A variety of programs in effect in Singapore were highlighted which reinforce the waste hierarchy of Refuse, Reduce, Reuse, Repair, and lastly Recycle. They practice an ecofriendly lifecycle which, if reduced at the source, leaves not much to recycle. One program, BYO Singapore has 881 outlets in which companies offer a variety of incentives to push a zero waste (ZW) government agenda. However, despite their ZW focus, incineration remains one of their waste management strategies and they are resistant to banning Styrofoam.
Another focus of energy reduction is on building design. Principles include maximizing natural light; water efficiency, including biodiversity and ecosystems, material efficiency, waste reduction; and indoor air quality. The Khoo Teck Puat Hospital is a model example of the implementation of these principles. Not only are plants, trees and running water incorporated into the design, an extensive rooftop garden provides food for the hospital patients and an opportunity for community volunteers to work in the garden.

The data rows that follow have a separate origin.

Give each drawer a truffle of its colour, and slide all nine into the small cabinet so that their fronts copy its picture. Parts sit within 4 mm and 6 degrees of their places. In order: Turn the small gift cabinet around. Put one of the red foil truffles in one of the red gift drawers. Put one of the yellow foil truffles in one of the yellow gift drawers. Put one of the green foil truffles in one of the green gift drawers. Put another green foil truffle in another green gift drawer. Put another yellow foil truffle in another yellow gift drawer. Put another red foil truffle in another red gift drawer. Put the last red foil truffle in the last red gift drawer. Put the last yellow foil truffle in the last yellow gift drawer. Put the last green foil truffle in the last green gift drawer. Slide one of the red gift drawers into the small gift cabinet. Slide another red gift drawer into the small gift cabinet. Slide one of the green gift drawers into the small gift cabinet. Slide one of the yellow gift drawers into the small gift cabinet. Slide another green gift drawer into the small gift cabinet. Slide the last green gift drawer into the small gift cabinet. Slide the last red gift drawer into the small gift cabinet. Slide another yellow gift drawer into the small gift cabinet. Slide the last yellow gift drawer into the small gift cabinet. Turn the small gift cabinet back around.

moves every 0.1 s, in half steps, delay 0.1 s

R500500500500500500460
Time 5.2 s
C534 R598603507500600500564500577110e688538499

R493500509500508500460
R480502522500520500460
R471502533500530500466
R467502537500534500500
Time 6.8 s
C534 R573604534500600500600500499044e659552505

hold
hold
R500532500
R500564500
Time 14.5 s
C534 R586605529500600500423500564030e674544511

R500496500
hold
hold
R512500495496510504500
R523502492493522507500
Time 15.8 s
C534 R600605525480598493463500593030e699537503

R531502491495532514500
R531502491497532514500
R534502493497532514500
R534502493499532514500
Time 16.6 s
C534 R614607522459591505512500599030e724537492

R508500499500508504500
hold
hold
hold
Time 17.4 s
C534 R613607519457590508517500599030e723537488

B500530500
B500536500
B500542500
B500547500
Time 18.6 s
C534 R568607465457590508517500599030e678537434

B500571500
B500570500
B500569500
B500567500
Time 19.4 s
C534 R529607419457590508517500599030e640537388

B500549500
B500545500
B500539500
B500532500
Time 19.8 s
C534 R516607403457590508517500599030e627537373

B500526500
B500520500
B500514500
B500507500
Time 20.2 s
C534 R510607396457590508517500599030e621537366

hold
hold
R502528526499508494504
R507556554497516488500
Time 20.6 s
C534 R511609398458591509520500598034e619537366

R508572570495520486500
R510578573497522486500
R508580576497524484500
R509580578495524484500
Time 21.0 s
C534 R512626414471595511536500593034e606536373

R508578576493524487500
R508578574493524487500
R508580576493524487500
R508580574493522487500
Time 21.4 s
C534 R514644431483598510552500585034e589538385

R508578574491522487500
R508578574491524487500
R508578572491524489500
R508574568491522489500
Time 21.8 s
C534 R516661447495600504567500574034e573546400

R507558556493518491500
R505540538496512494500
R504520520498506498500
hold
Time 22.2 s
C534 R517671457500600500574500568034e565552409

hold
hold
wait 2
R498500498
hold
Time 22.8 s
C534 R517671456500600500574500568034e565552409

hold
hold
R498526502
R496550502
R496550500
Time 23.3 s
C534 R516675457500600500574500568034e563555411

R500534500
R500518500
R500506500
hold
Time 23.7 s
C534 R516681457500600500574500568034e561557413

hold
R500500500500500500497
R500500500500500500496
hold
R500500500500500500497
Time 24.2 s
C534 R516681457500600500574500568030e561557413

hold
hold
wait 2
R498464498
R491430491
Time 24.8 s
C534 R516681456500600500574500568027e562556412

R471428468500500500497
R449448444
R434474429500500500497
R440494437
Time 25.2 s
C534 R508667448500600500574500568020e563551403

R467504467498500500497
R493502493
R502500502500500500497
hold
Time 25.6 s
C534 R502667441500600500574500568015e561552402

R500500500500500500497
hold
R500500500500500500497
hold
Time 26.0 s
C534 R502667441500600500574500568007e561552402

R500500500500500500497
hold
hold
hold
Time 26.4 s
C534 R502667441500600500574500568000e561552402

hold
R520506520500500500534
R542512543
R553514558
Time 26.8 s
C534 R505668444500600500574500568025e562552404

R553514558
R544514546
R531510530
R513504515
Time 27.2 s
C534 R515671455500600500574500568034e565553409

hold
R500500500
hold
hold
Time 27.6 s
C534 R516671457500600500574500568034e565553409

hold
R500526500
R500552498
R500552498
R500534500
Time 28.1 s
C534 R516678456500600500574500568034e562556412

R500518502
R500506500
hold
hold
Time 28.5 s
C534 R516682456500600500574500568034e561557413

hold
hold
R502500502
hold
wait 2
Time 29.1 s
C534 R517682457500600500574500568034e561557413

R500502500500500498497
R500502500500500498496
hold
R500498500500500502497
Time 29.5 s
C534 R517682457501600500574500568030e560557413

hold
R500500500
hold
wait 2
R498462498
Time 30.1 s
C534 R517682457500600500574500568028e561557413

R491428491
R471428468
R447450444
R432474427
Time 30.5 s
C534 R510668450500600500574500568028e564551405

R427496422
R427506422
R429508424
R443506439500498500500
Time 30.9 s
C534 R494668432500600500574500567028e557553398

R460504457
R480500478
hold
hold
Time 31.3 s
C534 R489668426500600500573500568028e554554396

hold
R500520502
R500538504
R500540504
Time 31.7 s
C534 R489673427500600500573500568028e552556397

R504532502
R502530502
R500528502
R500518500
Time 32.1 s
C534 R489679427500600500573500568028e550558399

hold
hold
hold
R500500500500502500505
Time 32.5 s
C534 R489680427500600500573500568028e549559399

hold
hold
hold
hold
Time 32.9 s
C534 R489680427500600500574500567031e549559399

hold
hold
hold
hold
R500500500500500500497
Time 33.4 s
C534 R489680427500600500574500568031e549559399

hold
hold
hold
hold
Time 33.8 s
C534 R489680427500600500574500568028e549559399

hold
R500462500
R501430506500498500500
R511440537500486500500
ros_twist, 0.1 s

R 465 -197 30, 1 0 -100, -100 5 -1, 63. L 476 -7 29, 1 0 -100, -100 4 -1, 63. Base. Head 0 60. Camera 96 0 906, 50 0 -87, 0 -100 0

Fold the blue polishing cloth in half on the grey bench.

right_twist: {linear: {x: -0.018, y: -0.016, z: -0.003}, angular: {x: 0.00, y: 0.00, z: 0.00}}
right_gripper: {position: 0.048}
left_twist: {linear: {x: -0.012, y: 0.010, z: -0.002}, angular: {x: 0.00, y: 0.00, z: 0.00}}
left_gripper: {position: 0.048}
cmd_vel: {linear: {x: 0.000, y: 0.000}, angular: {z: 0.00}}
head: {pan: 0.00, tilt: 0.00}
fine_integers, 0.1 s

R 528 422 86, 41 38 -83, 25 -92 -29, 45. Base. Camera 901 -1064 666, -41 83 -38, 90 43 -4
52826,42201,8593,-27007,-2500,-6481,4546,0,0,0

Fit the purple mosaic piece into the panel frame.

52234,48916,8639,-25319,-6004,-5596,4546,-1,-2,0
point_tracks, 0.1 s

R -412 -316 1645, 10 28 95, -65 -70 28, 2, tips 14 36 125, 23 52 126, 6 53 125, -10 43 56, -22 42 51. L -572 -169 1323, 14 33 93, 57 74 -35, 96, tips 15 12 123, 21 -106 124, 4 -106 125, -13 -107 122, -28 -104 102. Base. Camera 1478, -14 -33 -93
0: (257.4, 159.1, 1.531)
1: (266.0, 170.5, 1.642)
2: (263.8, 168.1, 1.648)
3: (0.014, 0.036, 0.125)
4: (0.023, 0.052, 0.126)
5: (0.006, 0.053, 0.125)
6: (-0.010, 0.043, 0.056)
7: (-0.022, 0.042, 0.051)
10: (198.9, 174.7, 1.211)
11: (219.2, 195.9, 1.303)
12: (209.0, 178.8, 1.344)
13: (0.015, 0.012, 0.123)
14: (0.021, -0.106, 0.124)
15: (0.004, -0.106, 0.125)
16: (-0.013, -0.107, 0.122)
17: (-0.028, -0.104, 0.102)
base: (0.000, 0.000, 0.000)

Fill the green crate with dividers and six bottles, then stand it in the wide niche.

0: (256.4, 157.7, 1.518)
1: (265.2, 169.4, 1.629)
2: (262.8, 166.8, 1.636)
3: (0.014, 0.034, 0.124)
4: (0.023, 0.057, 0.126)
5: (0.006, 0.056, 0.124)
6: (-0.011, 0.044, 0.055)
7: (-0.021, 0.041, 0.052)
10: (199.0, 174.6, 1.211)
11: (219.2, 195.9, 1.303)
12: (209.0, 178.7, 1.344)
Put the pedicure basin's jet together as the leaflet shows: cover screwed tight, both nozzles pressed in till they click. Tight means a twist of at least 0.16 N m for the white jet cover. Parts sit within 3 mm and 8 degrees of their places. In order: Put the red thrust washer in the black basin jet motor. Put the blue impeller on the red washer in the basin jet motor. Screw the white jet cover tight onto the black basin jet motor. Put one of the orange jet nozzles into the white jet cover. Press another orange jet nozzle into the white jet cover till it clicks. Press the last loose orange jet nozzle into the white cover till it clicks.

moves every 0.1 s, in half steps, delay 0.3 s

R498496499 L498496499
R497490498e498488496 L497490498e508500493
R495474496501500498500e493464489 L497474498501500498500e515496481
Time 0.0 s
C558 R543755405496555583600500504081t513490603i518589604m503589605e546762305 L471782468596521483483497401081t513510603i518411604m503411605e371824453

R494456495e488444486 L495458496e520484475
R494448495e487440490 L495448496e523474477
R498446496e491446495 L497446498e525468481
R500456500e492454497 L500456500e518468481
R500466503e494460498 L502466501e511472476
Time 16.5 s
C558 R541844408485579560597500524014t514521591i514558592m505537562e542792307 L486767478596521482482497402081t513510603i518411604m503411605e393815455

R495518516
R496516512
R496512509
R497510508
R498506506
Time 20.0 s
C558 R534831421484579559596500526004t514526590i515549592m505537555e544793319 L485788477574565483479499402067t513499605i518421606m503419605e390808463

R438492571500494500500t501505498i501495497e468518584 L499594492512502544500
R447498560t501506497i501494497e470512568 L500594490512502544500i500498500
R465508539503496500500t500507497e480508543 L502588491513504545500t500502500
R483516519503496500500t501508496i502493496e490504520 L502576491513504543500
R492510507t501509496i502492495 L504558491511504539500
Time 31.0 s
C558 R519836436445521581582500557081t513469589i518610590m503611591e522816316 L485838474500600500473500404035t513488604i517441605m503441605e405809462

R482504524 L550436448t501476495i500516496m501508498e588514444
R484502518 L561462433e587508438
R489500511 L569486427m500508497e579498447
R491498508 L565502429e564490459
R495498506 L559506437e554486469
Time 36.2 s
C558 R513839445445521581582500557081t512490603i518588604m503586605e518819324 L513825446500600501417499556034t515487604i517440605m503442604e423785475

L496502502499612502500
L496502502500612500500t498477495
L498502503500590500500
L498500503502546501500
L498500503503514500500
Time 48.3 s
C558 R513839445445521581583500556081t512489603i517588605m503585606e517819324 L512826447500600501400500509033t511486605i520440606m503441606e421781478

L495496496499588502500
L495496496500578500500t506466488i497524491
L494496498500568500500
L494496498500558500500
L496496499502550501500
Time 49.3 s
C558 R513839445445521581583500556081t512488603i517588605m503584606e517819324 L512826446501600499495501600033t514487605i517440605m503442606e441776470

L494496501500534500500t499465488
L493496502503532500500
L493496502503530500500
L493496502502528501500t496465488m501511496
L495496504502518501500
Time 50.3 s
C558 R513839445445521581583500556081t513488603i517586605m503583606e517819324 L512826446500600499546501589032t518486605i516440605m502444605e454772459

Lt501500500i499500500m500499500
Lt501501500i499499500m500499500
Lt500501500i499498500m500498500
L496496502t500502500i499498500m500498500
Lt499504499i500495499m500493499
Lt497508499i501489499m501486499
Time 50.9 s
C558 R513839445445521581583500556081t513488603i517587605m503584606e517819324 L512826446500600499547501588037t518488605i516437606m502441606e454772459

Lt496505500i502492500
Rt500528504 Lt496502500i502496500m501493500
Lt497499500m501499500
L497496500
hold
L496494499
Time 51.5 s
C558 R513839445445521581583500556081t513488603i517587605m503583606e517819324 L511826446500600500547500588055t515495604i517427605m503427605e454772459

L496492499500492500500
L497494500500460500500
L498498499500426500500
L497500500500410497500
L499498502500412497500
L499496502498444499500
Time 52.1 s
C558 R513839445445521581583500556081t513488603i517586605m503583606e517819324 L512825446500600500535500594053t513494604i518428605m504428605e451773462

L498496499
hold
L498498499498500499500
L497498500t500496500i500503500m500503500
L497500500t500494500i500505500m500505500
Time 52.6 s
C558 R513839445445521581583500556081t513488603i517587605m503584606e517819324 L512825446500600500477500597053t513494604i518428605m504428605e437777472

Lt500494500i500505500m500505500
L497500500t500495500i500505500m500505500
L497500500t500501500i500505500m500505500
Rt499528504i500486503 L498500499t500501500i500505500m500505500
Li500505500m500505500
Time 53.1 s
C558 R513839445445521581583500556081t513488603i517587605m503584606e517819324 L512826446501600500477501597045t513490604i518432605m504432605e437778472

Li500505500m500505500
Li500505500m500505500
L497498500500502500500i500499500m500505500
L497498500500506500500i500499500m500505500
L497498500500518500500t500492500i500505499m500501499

Under the dynamic leadership of Ms. Yen Tan, the COO at Khoo Teck Puat Hospital, “A Vison of a Healthropolis” was launched. The hospital building process, design principles were integrated into operational work. They reinforce the 4Rs with Recycle as the last element, , not the first one. Other practices they’ve instituted are: refusing plastic bags and receipts, encouraging use of multi-use containers for which employees get 20 cents off, a No Straw policy, all plastic bottle stopped in 2001, upcycling all cloth – creating mittens, kimono jackets, even clothes for teddy bears. Their story is told in the newly released Seeking Sustainability.